As best illustrated in Fig. 3, because the end 22 of the connecting rod 20 does not encircle the wristpin 98, the bearing surface 100 of the wristpin 98 directly contacts the bearing surface 72 of the skirt 32. This allows the upward forces of the wristpin 98 to be evenly distributed along the entire bearing surface 72 of the raised portion and the downward forces of the piston 24 to be evenly distributed along the entire bearing surface 100 of the wristpin 98. The increased area of the bearing surfaces 72,100 minimizes uneven wear on the bearing surfaces 72,100 during operation of the engine 10.

During operation of the engine 10, the piston 24 reciprocates in response to explosions within the combustion chamber 30 thereby rotating the crankshaft through the connecting rod 20. As the piston 24 moves toward the crankshaft, a collimated jet of lubricant is propelled from an injection nozzle (not shown) into the skirt cavity 82 where the lubricant is directed into the inlet hole 84. The lubricant passes through the inlet hole 84 to collect into the annular gallery 94. As the lubricant flows in the annular gallery 94,

the lubricant absorbs the heat of the piston 24, thereby removing heat from the piston 24 to cool the piston 24. From the annular gallery 94, the lubricant flows out of the lubrication holes 88,90, 92, flows into the passageways 86, or flows out of the exit hole 85. The lubrication that flows from the outer lubrication holes 88 flows directly to the bearing surface 72 offset from the longitudinal plane 78 to lubricate the bearing surfaces 72,100 of the wristpin 98 and the skirt 32. The lubricant that flows from the intermediate lubrication holes 90 flows directly to the bearing surface 72 along the longitudinal plane 78 to lubricate the bearing surfaces 72,100 of the wristpin 98 and the skirt 32. The recesses 64 within the annular groove 58 accumulate lubricant in order to concentrate flow of lubricant through the intermediate lubrication holes 90 and along the centerline of the bearing surfaces 72,100, i. e. , along the longitudinal plane 78.

The portion of the lubricant that flows through the passageways 86 collects in the central cavity 96. From the central cavity 96, the lubricant flows through the central lubrication hole 92 directly to the center of the bearing surface 72 along the central axis 66 to lubricate the bearing surfaces 72,100 of the wristpin 98 and the skirt 32.

Lubricant flows directly from the annular gallery 94 of the piston 24 to the bearing surfaces 72, 100 of the wristpin 98 and the skirt 32 to thoroughly lubricate the bearing surfaces 72,100. This is advantageous over known lubrication systems because known systems expel cooling lubricant from a piston to a wristpin that is spaced a distance from the lower surface of the piston.
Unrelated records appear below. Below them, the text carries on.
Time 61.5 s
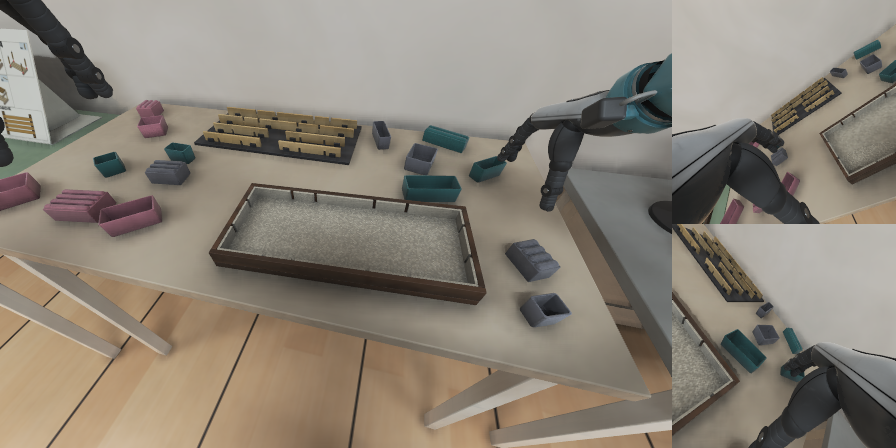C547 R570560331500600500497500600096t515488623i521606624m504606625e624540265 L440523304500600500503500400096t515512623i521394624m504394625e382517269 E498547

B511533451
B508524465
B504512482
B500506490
The distance between the lower surface of the piston and the wristpin makes it difficult to control the flow of the lubricant toward the wristpin bearing surface. In contrast, the lubrication system of the present invention precisely directs the lubricant exiting the piston annular gallery 94 between the bearing surfaces 72, 100 of the wristpin 98 and the skirt 32.
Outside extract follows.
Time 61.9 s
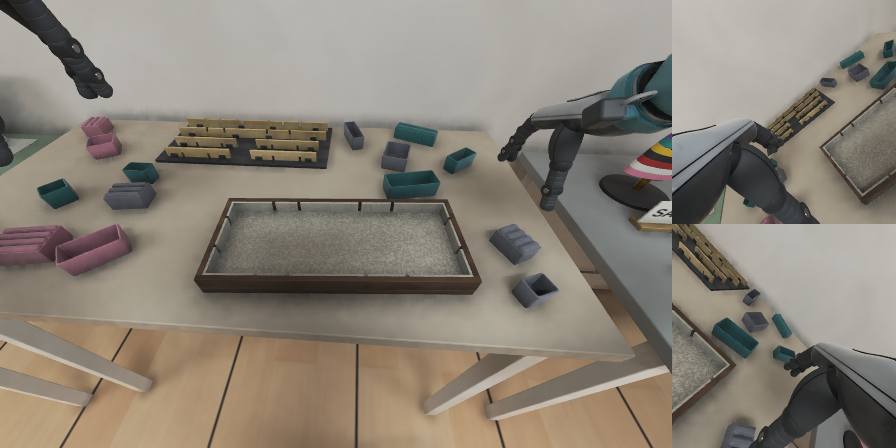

The foregoing description of the present invention has been presented for purposes of illustration and description. Furthermore, the description is not intended to limit the invention to the form disclosed herein. Consequently, variations and modifications commensurate with the above teachings, and the skill or knowledge of the relevant art, are within the scope of the present invention. The embodiments described herein are further intended to explain best modes known for practicing the invention and to enable others skilled in the art to utilize the invention in such, or other, embodiments and with various modifications required by the particular applications or uses of the present invention. It is intended that the appended claims be construed to include alternative embodiments to the extent permitted by the prior art.